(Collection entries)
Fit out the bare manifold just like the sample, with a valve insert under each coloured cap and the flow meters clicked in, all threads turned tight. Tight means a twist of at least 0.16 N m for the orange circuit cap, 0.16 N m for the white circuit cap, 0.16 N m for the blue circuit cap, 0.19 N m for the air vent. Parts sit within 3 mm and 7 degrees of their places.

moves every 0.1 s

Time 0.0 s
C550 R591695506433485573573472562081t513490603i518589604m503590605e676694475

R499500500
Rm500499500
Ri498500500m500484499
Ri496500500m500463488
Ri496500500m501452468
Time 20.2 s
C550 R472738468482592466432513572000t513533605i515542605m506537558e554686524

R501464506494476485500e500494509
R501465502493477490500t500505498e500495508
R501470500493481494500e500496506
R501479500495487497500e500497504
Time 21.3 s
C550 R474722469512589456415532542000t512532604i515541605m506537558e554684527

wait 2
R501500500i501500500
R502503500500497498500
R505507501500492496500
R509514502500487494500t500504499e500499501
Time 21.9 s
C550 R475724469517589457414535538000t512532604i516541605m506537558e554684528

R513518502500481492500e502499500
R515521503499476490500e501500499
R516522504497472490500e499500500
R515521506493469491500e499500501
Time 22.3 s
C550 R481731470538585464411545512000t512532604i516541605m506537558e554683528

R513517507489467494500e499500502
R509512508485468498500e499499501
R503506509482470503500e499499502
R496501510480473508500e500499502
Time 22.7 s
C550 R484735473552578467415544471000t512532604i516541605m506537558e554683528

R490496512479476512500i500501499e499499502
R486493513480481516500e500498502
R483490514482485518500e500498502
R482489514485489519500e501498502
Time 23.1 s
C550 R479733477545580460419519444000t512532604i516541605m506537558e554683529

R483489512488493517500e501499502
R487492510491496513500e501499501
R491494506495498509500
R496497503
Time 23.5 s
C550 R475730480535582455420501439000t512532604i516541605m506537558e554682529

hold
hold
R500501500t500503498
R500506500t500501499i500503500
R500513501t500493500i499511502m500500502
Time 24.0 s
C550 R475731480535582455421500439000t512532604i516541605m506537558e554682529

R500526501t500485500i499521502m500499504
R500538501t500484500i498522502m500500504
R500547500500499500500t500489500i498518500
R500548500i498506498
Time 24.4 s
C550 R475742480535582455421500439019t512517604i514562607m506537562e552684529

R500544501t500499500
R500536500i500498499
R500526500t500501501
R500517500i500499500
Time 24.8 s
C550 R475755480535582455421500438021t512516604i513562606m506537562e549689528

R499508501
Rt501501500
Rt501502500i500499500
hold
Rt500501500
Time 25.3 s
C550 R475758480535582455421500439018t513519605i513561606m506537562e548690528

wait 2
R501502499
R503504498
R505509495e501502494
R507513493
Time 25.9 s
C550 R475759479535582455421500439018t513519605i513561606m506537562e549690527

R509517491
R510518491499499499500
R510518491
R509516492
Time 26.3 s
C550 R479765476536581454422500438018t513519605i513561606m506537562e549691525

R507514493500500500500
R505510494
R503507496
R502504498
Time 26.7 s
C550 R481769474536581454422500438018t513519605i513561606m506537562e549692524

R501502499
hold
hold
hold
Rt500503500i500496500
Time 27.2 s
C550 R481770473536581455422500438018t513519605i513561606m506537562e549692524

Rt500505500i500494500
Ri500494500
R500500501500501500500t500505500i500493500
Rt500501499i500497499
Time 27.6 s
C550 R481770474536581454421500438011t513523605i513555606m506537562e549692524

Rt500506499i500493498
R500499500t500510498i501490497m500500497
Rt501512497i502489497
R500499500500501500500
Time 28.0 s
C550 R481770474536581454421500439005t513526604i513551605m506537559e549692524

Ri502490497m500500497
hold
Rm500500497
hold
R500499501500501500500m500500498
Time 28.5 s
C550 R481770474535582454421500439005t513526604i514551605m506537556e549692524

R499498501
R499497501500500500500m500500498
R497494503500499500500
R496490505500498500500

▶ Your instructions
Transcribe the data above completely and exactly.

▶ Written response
Fit out the bare manifold just like the sample, with a valve insert under each coloured cap and the flow meters clicked in, all threads turned tight. Tight means a twist of at least 0.16 N m for the orange circuit cap, 0.16 N m for the white circuit cap, 0.16 N m for the blue circuit cap, 0.19 N m for the air vent. Parts sit within 3 mm and 7 degrees of their places.

moves every 0.1 s

Time 0.0 s
C550 R591695506433485573573472562081t513490603i518589604m503590605e676694475

R499500500
Rm500499500
Ri498500500m500484499
Ri496500500m500463488
Ri496500500m501452468
Time 20.2 s
C550 R472738468482592466432513572000t513533605i515542605m506537558e554686524

R501464506494476485500e500494509
R501465502493477490500t500505498e500495508
R501470500493481494500e500496506
R501479500495487497500e500497504
Time 21.3 s
C550 R474722469512589456415532542000t512532604i515541605m506537558e554684527

wait 2
R501500500i501500500
R502503500500497498500
R505507501500492496500
R509514502500487494500t500504499e500499501
Time 21.9 s
C550 R475724469517589457414535538000t512532604i516541605m506537558e554684528

R513518502500481492500e502499500
R515521503499476490500e501500499
R516522504497472490500e499500500
R515521506493469491500e499500501
Time 22.3 s
C550 R481731470538585464411545512000t512532604i516541605m506537558e554683528

R513517507489467494500e499500502
R509512508485468498500e499499501
R503506509482470503500e499499502
R496501510480473508500e500499502
Time 22.7 s
C550 R484735473552578467415544471000t512532604i516541605m506537558e554683528

R490496512479476512500i500501499e499499502
R486493513480481516500e500498502
R483490514482485518500e500498502
R482489514485489519500e501498502
Time 23.1 s
C550 R479733477545580460419519444000t512532604i516541605m506537558e554683529

R483489512488493517500e501499502
R487492510491496513500e501499501
R491494506495498509500
R496497503
Time 23.5 s
C550 R475730480535582455420501439000t512532604i516541605m506537558e554682529

hold
hold
R500501500t500503498
R500506500t500501499i500503500
R500513501t500493500i499511502m500500502
Time 24.0 s
C550 R475731480535582455421500439000t512532604i516541605m506537558e554682529

R500526501t500485500i499521502m500499504
R500538501t500484500i498522502m500500504
R500547500500499500500t500489500i498518500
R500548500i498506498
Time 24.4 s
C550 R475742480535582455421500439019t512517604i514562607m506537562e552684529

R500544501t500499500
R500536500i500498499
R500526500t500501501
R500517500i500499500
Time 24.8 s
C550 R475755480535582455421500438021t512516604i513562606m506537562e549689528

R499508501
Rt501501500
Rt501502500i500499500
hold
Rt500501500
Time 25.3 s
C550 R475758480535582455421500439018t513519605i513561606m506537562e548690528

wait 2
R501502499
R503504498
R505509495e501502494
R507513493
Time 25.9 s
C550 R475759479535582455421500439018t513519605i513561606m506537562e549690527

R509517491
R510518491499499499500
R510518491
R509516492
Time 26.3 s
C550 R479765476536581454422500438018t513519605i513561606m506537562e549691525

R507514493500500500500
R505510494
R503507496
R502504498
Time 26.7 s
C550 R481769474536581454422500438018t513519605i513561606m506537562e549692524

R501502499
hold
hold
hold
Rt500503500i500496500
Time 27.2 s
C550 R481770473536581455422500438018t513519605i513561606m506537562e549692524

Rt500505500i500494500
Ri500494500
R500500501500501500500t500505500i500493500
Rt500501499i500497499
Time 27.6 s
C550 R481770474536581454421500438011t513523605i513555606m506537562e549692524

Rt500506499i500493498
R500499500t500510498i501490497m500500497
Rt501512497i502489497
R500499500500501500500
Time 28.0 s
C550 R481770474536581454421500439005t513526604i513551605m506537559e549692524

Ri502490497m500500497
hold
Rm500500497
hold
R500499501500501500500m500500498
Time 28.5 s
C550 R481770474535582454421500439005t513526604i514551605m506537556e549692524

R499498501
R499497501500500500500m500500498
R497494503500499500500
R496490505500498500500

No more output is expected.